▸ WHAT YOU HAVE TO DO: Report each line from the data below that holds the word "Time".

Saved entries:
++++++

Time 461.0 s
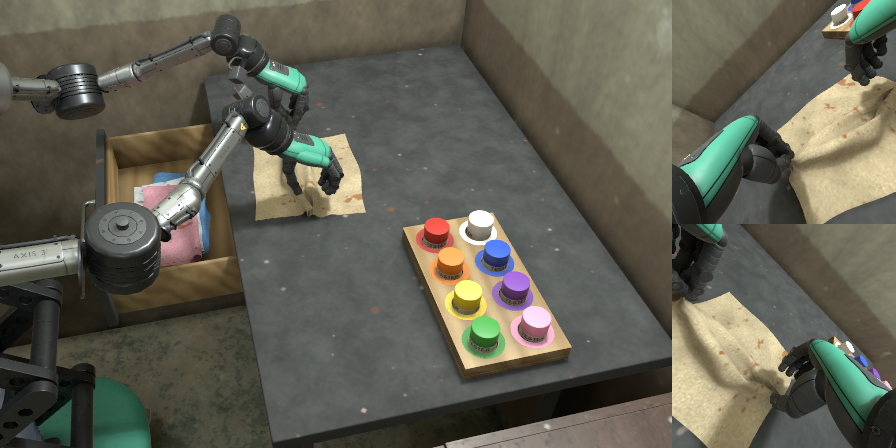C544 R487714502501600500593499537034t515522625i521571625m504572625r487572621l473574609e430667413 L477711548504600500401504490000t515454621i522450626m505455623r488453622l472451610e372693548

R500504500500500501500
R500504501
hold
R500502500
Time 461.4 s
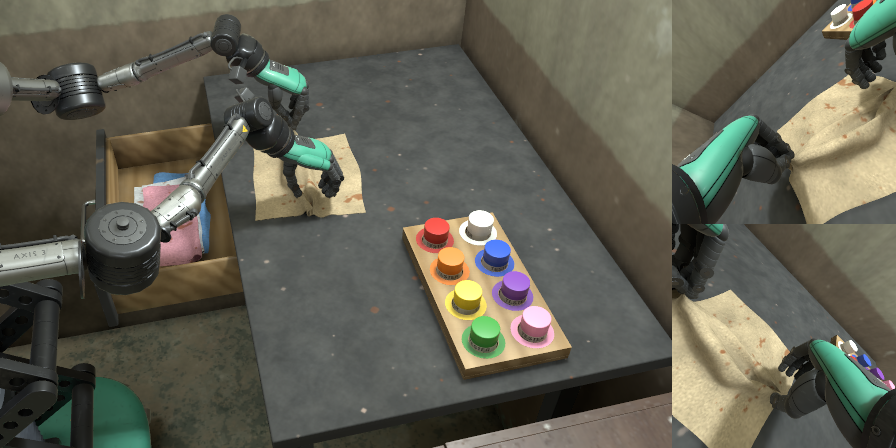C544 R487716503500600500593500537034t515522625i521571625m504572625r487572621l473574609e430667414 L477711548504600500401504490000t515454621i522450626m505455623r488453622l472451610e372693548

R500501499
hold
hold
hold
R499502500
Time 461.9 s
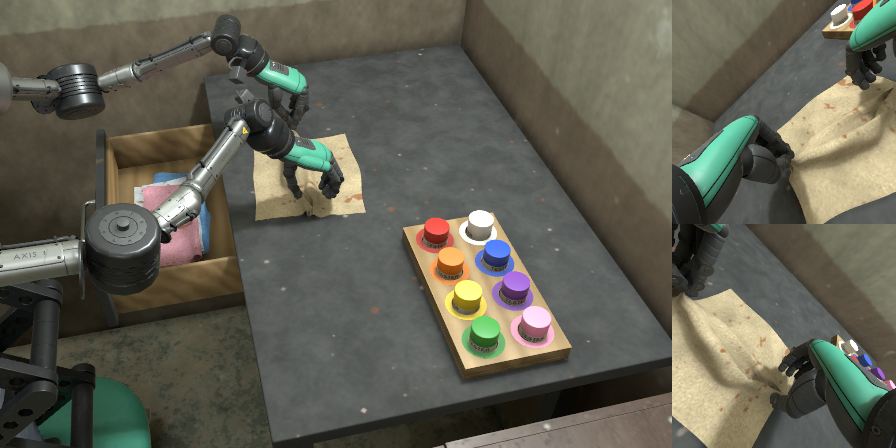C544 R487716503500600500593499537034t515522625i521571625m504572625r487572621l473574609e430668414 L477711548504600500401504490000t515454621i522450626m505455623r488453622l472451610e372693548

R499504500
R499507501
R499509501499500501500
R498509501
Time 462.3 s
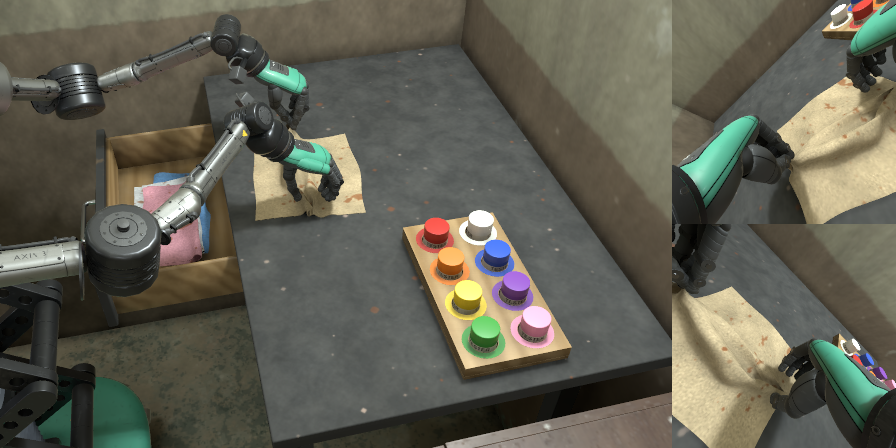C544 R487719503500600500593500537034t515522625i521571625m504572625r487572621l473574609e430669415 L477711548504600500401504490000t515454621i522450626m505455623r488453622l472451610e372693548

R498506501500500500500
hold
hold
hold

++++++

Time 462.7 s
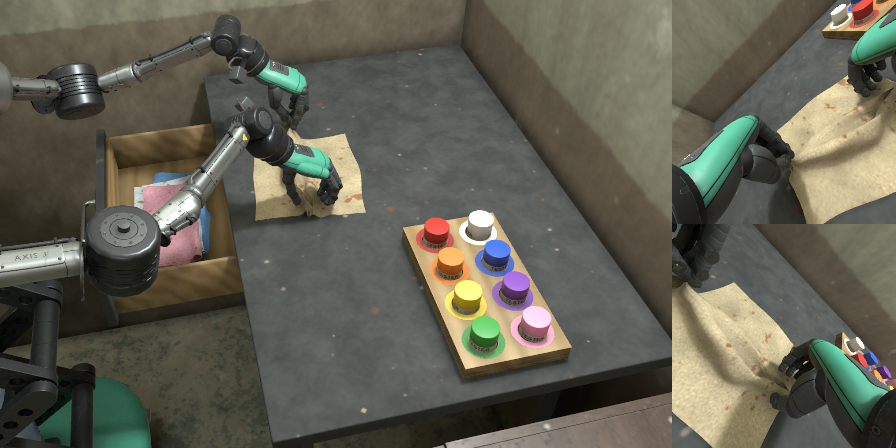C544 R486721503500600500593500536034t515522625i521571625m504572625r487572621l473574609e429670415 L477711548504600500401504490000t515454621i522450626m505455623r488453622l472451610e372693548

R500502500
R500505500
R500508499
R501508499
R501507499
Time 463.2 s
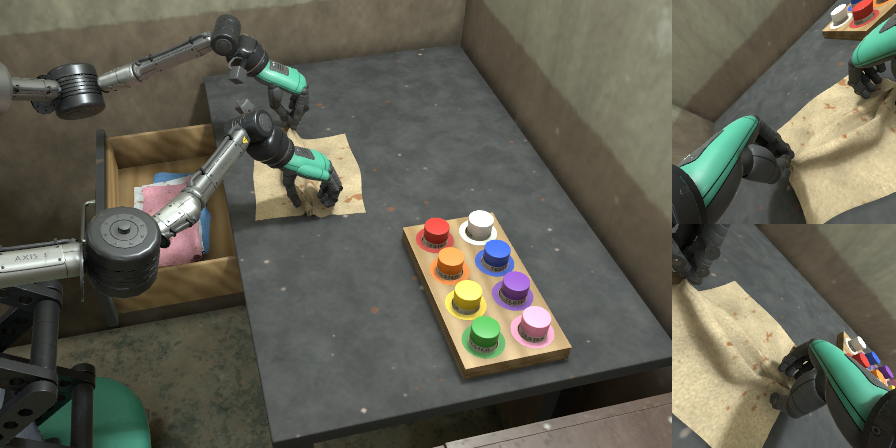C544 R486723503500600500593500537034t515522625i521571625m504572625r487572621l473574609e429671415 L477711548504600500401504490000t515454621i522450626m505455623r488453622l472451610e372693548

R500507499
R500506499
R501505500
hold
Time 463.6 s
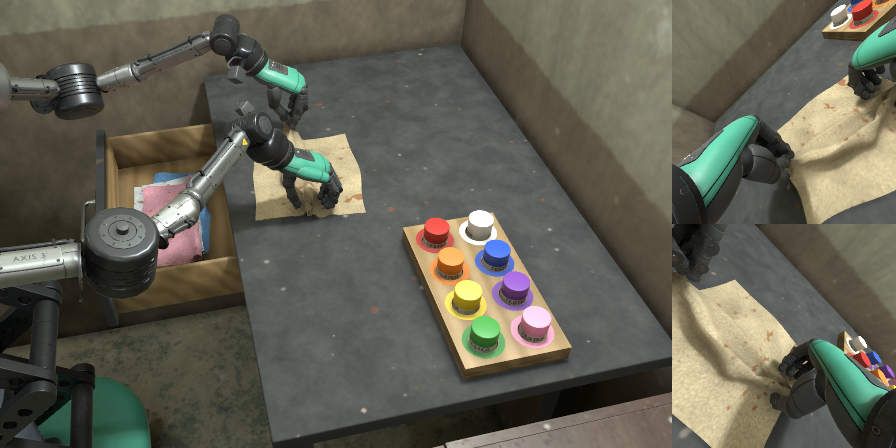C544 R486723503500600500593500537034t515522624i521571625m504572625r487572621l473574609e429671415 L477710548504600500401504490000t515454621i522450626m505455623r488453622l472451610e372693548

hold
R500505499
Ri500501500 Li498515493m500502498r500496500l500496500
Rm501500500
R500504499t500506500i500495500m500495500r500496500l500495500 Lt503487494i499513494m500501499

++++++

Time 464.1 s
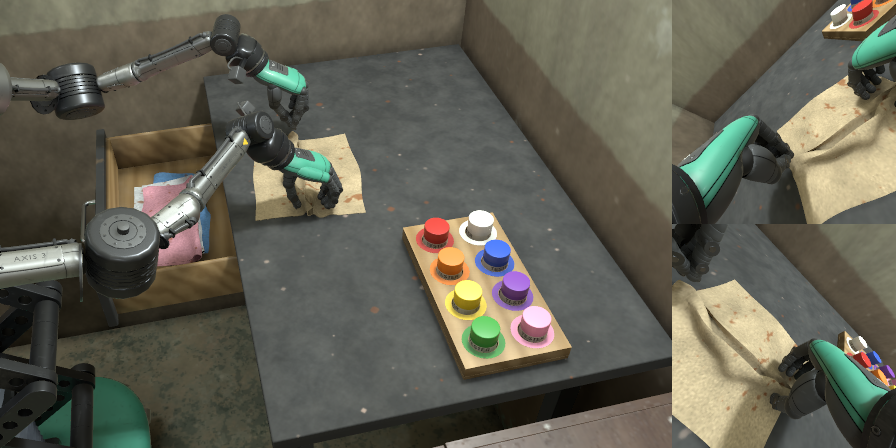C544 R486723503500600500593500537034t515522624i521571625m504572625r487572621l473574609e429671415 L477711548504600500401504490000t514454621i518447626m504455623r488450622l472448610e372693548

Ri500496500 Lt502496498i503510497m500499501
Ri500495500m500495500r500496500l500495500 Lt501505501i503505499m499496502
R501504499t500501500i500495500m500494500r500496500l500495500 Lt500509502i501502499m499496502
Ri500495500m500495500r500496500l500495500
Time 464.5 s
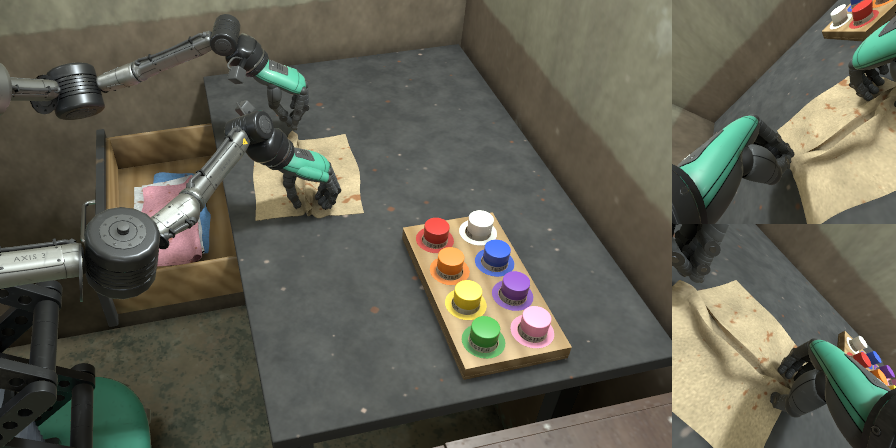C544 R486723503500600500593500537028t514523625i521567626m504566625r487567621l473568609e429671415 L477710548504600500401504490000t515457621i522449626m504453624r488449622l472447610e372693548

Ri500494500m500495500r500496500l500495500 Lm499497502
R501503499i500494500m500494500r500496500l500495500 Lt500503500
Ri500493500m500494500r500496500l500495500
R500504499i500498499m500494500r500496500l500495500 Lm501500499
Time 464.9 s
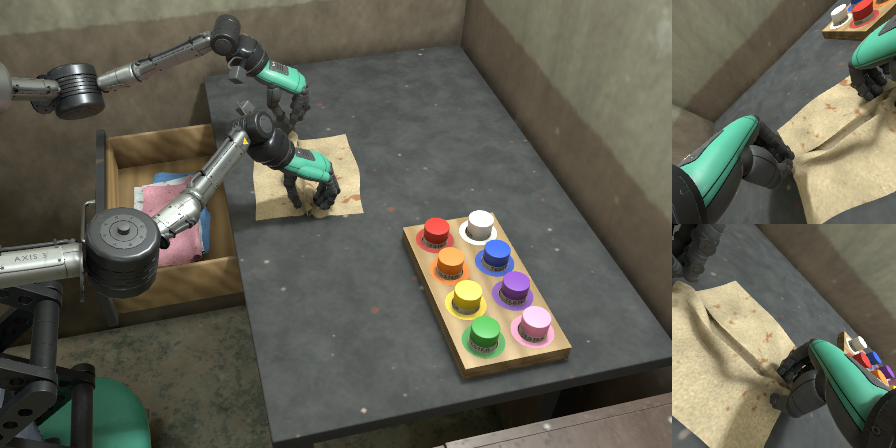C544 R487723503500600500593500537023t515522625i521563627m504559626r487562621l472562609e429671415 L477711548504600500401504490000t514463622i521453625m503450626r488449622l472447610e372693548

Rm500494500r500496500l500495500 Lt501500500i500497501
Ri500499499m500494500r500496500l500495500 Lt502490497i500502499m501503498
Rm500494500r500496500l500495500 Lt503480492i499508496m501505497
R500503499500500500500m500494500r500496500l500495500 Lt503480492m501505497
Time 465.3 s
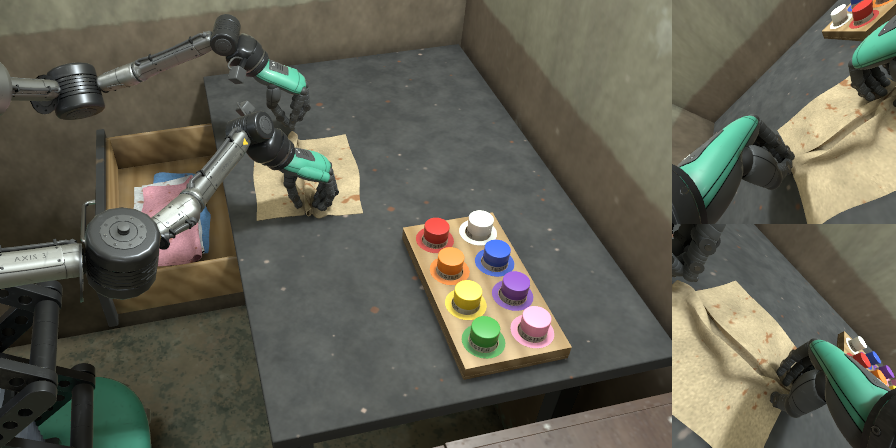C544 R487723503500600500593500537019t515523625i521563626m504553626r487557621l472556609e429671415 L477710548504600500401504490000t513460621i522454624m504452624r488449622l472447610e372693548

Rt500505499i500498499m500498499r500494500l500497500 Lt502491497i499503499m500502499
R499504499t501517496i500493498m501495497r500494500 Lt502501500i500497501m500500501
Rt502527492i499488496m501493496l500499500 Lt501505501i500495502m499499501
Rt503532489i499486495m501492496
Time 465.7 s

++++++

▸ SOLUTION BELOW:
Time 461.0 s
Time 461.4 s
Time 461.9 s
Time 462.3 s
Time 462.7 s
Time 463.2 s
Time 463.6 s
Time 464.1 s
Time 464.5 s
Time 464.9 s
Time 465.3 s
Time 465.7 s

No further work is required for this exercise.